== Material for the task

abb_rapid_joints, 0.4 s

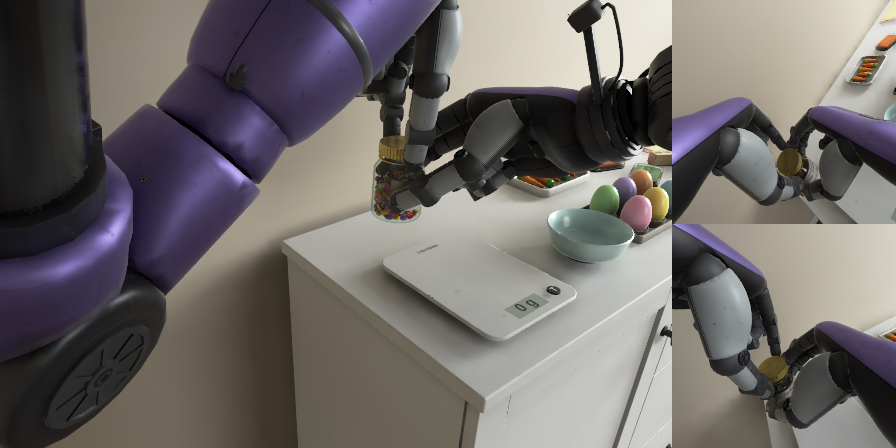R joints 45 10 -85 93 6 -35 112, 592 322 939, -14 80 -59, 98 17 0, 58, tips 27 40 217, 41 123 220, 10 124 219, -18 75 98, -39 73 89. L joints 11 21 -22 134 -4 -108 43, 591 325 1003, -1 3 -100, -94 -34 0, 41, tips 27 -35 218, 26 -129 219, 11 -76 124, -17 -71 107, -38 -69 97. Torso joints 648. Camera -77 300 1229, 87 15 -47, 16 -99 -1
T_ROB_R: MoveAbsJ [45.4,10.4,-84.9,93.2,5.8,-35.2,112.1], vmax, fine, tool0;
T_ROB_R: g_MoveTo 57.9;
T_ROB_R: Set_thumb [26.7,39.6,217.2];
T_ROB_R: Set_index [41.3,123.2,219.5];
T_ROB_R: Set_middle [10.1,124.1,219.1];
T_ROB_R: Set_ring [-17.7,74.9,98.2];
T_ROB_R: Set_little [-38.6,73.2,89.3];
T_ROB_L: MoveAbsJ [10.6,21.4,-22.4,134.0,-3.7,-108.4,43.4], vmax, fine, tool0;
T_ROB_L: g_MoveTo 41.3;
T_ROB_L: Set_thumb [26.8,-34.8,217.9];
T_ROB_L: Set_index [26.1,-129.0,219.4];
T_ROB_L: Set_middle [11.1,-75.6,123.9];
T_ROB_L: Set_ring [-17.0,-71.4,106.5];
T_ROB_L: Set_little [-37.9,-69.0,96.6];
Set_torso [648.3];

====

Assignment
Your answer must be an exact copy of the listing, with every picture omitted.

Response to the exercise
abb_rapid_joints, 0.4 s

R joints 45 10 -85 93 6 -35 112, 592 322 939, -14 80 -59, 98 17 0, 58, tips 27 40 217, 41 123 220, 10 124 219, -18 75 98, -39 73 89. L joints 11 21 -22 134 -4 -108 43, 591 325 1003, -1 3 -100, -94 -34 0, 41, tips 27 -35 218, 26 -129 219, 11 -76 124, -17 -71 107, -38 -69 97. Torso joints 648. Camera -77 300 1229, 87 15 -47, 16 -99 -1
T_ROB_R: MoveAbsJ [45.4,10.4,-84.9,93.2,5.8,-35.2,112.1], vmax, fine, tool0;
T_ROB_R: g_MoveTo 57.9;
T_ROB_R: Set_thumb [26.7,39.6,217.2];
T_ROB_R: Set_index [41.3,123.2,219.5];
T_ROB_R: Set_middle [10.1,124.1,219.1];
T_ROB_R: Set_ring [-17.7,74.9,98.2];
T_ROB_R: Set_little [-38.6,73.2,89.3];
T_ROB_L: MoveAbsJ [10.6,21.4,-22.4,134.0,-3.7,-108.4,43.4], vmax, fine, tool0;
T_ROB_L: g_MoveTo 41.3;
T_ROB_L: Set_thumb [26.8,-34.8,217.9];
T_ROB_L: Set_index [26.1,-129.0,219.4];
T_ROB_L: Set_middle [11.1,-75.6,123.9];
T_ROB_L: Set_ring [-17.0,-71.4,106.5];
T_ROB_L: Set_little [-37.9,-69.0,96.6];
Set_torso [648.3];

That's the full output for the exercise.